Sign Structure, Electron Fractionalization, and Emergent Gauge Description of the Hubbard Model

TL;DR

This paper identifies the exact sign structure of the bipartite Hubbard model across interaction strengths, linking it to electron fractionalization and emergent gauge fields to understand the transition from Fermi liquid to Mott insulator.

Contribution

It introduces a unified sign structure for the Hubbard model that interpolates between known limits and employs electron fractionalization with gauge fields to analyze strongly correlated regimes.

Findings

Exact sign structure reproduces fermion signs at small U

Phase string signs emerge at large U

Electron fractionalization captures the transition from Fermi liquid to Mott insulator

Abstract

The Fermi sign structure plays a crucial role for a Landau's Fermi liquid.
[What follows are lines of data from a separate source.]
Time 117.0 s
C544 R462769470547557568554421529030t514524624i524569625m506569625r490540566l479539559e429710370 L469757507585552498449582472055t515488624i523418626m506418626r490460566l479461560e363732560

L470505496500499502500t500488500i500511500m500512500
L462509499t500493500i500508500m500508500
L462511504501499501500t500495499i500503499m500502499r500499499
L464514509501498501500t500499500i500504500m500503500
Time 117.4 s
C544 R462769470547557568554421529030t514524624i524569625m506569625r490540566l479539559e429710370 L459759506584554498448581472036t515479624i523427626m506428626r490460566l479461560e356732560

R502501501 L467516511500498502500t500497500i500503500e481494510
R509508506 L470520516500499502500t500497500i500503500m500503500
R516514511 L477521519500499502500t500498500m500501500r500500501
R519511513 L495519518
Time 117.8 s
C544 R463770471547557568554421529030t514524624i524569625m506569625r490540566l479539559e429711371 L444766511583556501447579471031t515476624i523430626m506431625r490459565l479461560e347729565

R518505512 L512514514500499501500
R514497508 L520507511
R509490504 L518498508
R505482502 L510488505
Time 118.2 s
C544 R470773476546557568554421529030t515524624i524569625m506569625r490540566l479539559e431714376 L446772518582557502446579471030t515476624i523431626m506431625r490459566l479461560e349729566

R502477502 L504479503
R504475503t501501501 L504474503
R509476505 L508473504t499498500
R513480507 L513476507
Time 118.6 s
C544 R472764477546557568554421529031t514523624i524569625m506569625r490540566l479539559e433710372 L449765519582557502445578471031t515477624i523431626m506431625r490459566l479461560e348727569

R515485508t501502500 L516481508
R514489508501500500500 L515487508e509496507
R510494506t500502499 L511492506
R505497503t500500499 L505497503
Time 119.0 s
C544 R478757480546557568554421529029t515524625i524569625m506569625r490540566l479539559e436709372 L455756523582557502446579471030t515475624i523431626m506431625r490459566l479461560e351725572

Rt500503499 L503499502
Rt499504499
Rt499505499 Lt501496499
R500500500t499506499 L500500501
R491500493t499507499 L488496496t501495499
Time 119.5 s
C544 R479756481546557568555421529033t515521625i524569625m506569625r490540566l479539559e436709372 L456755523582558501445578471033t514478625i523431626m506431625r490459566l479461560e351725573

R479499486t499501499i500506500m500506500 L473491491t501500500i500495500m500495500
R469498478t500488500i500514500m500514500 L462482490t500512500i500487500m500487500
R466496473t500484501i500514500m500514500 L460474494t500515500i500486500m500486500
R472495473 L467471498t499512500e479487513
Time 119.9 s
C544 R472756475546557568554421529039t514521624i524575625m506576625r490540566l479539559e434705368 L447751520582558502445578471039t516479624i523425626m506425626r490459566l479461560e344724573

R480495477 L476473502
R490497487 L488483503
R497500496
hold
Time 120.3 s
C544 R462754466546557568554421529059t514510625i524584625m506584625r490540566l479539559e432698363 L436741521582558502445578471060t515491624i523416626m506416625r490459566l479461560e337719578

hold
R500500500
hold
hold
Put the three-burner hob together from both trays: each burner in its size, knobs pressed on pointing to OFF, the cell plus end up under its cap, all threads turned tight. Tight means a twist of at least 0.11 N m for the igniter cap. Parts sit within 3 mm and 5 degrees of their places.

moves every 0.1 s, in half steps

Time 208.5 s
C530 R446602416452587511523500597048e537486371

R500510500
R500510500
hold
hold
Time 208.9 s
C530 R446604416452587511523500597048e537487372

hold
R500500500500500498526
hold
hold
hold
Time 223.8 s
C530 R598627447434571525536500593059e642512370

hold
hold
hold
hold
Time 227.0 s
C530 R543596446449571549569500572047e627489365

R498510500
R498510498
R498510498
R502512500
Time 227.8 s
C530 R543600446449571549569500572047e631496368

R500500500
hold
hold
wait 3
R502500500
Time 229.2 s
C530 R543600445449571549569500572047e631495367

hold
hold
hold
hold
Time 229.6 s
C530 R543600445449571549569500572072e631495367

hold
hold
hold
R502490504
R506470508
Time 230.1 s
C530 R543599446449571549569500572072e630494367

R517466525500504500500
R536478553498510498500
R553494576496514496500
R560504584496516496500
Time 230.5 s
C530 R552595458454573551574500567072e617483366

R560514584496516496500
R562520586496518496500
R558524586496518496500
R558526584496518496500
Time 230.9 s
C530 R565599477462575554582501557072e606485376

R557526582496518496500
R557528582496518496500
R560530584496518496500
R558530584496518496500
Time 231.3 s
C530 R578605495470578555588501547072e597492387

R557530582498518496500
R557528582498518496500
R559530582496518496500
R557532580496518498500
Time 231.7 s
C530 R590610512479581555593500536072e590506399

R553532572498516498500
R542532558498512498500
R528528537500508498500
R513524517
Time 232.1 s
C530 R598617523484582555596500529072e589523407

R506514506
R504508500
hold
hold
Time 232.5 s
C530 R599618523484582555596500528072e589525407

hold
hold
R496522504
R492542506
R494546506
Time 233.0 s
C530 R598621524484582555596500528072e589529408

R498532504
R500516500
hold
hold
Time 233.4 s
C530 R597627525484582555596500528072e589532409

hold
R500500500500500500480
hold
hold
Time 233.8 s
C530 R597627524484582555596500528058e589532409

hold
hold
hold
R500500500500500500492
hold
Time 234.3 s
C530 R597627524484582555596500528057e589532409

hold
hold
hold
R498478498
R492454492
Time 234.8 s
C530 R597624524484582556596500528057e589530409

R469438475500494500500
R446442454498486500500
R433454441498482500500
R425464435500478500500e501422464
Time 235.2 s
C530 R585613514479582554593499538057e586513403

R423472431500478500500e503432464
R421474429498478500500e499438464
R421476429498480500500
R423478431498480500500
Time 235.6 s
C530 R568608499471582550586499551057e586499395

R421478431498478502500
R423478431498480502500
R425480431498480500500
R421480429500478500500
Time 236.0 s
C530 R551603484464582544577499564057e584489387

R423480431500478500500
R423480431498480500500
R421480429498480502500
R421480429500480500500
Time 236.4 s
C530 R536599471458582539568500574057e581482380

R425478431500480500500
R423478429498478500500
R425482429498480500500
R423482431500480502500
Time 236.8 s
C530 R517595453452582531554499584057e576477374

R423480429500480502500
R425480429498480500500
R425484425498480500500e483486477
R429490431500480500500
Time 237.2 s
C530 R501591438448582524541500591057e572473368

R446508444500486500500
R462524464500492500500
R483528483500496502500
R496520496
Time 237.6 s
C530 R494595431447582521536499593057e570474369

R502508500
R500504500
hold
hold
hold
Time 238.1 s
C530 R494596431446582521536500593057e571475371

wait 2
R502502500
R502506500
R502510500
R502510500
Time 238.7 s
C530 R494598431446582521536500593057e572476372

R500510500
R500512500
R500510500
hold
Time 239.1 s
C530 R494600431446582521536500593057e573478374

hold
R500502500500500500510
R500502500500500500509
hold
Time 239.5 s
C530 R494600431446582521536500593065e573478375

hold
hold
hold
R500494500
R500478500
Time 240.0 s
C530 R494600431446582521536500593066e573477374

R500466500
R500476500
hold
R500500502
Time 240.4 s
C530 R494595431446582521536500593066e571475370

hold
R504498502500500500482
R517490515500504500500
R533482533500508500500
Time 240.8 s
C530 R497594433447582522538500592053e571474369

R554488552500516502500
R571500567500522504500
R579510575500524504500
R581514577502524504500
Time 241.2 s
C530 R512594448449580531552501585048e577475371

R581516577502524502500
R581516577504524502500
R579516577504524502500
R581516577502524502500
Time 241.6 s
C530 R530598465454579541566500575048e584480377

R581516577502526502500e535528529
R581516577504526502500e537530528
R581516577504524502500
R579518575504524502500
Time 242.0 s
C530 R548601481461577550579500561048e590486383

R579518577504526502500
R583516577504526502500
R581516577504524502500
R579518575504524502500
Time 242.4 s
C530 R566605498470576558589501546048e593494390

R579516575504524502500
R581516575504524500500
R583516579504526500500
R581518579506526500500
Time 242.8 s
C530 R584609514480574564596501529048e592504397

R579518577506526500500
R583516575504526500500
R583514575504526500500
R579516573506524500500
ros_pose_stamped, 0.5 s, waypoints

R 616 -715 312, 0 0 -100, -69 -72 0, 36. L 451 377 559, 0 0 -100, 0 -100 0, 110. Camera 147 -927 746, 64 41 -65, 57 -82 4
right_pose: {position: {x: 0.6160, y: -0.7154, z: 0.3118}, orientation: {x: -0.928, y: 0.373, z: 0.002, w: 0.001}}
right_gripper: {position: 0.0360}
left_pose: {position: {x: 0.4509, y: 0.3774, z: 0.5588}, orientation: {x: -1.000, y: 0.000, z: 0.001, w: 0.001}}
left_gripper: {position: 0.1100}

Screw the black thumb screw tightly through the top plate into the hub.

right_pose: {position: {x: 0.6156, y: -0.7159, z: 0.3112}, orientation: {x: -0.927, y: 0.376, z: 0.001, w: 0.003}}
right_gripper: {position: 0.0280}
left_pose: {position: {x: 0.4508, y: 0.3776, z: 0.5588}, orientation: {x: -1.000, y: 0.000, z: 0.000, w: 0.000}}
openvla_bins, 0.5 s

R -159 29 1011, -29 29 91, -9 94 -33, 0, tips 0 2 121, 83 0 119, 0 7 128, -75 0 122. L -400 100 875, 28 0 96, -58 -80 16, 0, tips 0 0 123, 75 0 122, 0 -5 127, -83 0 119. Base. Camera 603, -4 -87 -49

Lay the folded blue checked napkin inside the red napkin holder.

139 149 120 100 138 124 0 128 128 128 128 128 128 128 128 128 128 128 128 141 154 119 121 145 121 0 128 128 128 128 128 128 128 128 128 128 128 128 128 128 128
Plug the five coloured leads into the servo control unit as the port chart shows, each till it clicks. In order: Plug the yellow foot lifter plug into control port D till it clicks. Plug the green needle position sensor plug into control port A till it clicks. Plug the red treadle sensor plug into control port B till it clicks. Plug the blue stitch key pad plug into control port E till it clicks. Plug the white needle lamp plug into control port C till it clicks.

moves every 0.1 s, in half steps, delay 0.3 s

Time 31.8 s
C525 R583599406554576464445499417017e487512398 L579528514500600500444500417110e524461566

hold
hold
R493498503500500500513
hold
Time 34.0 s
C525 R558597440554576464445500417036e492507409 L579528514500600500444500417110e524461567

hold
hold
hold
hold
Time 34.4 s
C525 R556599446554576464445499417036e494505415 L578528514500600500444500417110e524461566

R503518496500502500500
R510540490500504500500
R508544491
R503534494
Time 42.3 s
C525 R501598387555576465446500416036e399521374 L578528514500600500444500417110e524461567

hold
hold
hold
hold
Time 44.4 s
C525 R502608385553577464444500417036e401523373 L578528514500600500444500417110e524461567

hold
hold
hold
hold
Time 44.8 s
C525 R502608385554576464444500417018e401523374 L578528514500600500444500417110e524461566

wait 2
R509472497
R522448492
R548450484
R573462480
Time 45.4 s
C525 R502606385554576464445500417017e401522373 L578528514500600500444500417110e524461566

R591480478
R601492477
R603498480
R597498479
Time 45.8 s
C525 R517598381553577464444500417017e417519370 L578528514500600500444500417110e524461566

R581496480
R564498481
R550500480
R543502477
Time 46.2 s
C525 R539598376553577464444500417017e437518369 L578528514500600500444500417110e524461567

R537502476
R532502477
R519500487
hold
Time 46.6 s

In this work, we identify the exact sign structure for the bipartite Hubbard model at an arbitrary strength of the on-site Coulomb repulsion $U$. This general sign structure naturally reproduces the conventional fermion signs in the small $U$ limit, and the phase string signs of the $t$-$J$ model in the large $U$ limit. We focus on the half-filling case as an example to illustrate why such a generic sign structure is important to understand the transition from the weakly correlated Fermi liquid regime to the strongly correlated Mott regime. In particular, we show that an electron fractionalization scheme with emergent partons and mutual Chern-Simons gauge fields provides a suitable framework to accurately handle the singular sign structure in two dimensions. A ground state ansatz at half-filling with incorporating the sign structure and the specific electron fractionalization is also proposed.